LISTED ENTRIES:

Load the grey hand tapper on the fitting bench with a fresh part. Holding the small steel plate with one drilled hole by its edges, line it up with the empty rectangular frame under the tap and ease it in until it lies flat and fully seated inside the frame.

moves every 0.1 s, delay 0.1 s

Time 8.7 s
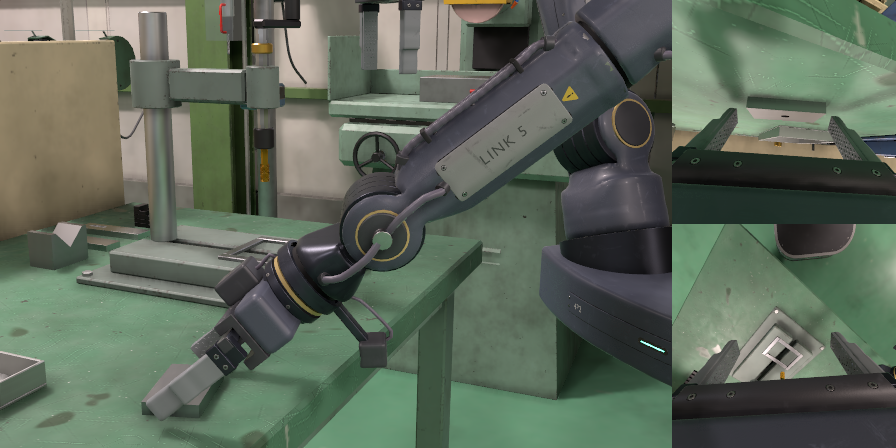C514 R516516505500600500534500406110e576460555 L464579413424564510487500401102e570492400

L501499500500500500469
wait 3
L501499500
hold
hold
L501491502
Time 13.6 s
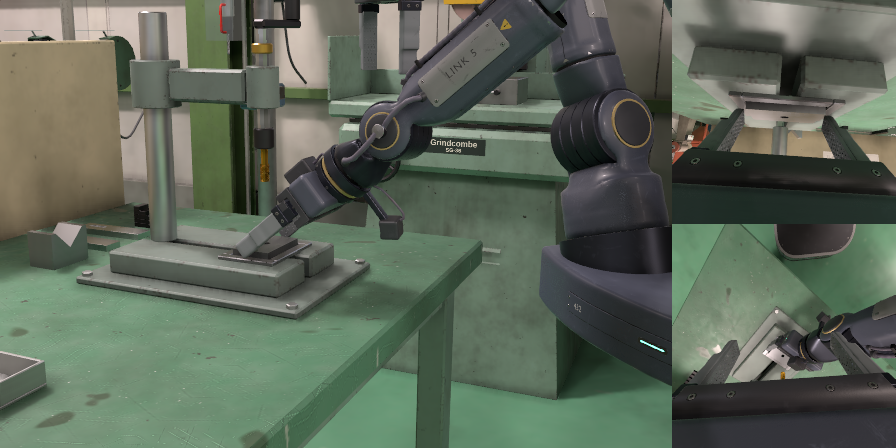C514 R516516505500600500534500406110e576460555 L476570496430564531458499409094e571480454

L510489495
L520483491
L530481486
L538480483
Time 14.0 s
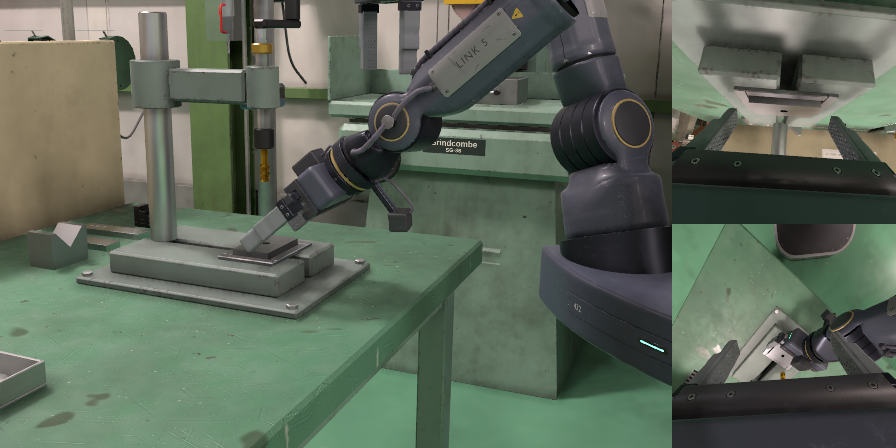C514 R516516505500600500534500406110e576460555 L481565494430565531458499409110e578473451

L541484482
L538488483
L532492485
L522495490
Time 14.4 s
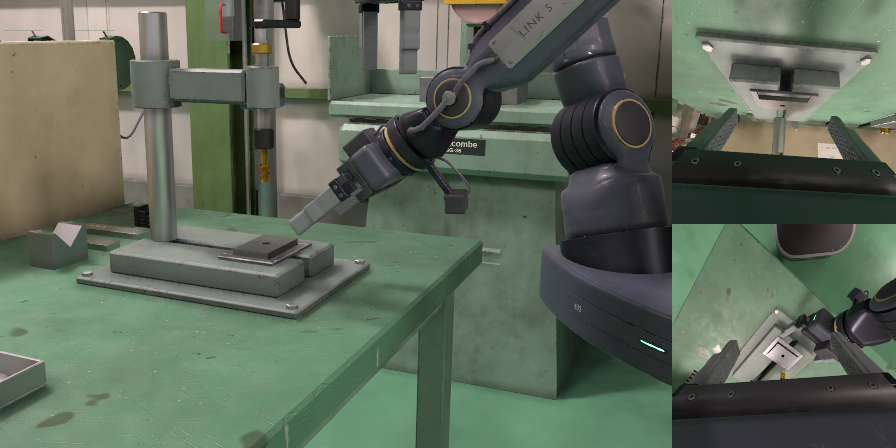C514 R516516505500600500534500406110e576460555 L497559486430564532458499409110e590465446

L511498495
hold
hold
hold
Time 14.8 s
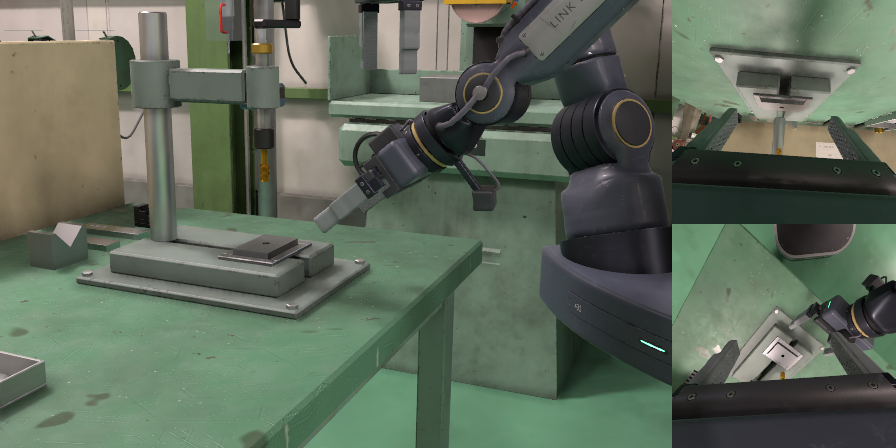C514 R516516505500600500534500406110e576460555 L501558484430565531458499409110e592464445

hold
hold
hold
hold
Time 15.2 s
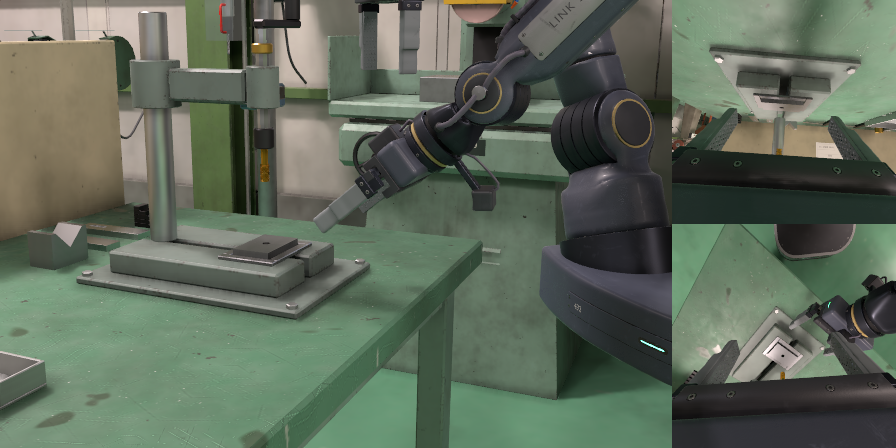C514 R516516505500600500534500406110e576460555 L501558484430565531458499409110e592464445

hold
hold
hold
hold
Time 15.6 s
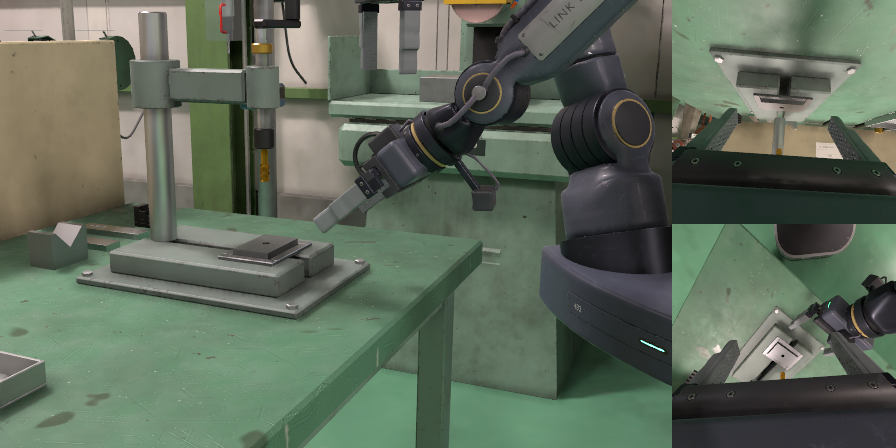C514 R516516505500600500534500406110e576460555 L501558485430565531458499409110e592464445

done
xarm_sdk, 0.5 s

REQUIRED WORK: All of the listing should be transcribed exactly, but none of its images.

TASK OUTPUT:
Load the grey hand tapper on the fitting bench with a fresh part. Holding the small steel plate with one drilled hole by its edges, line it up with the empty rectangular frame under the tap and ease it in until it lies flat and fully seated inside the frame.

moves every 0.1 s, delay 0.1 s

Time 8.7 s
C514 R516516505500600500534500406110e576460555 L464579413424564510487500401102e570492400

L501499500500500500469
wait 3
L501499500
hold
hold
L501491502
Time 13.6 s
C514 R516516505500600500534500406110e576460555 L476570496430564531458499409094e571480454

L510489495
L520483491
L530481486
L538480483
Time 14.0 s
C514 R516516505500600500534500406110e576460555 L481565494430565531458499409110e578473451

L541484482
L538488483
L532492485
L522495490
Time 14.4 s
C514 R516516505500600500534500406110e576460555 L497559486430564532458499409110e590465446

L511498495
hold
hold
hold
Time 14.8 s
C514 R516516505500600500534500406110e576460555 L501558484430565531458499409110e592464445

hold
hold
hold
hold
Time 15.2 s
C514 R516516505500600500534500406110e576460555 L501558484430565531458499409110e592464445

hold
hold
hold
hold
Time 15.6 s
C514 R516516505500600500534500406110e576460555 L501558485430565531458499409110e592464445

done
xarm_sdk, 0.5 s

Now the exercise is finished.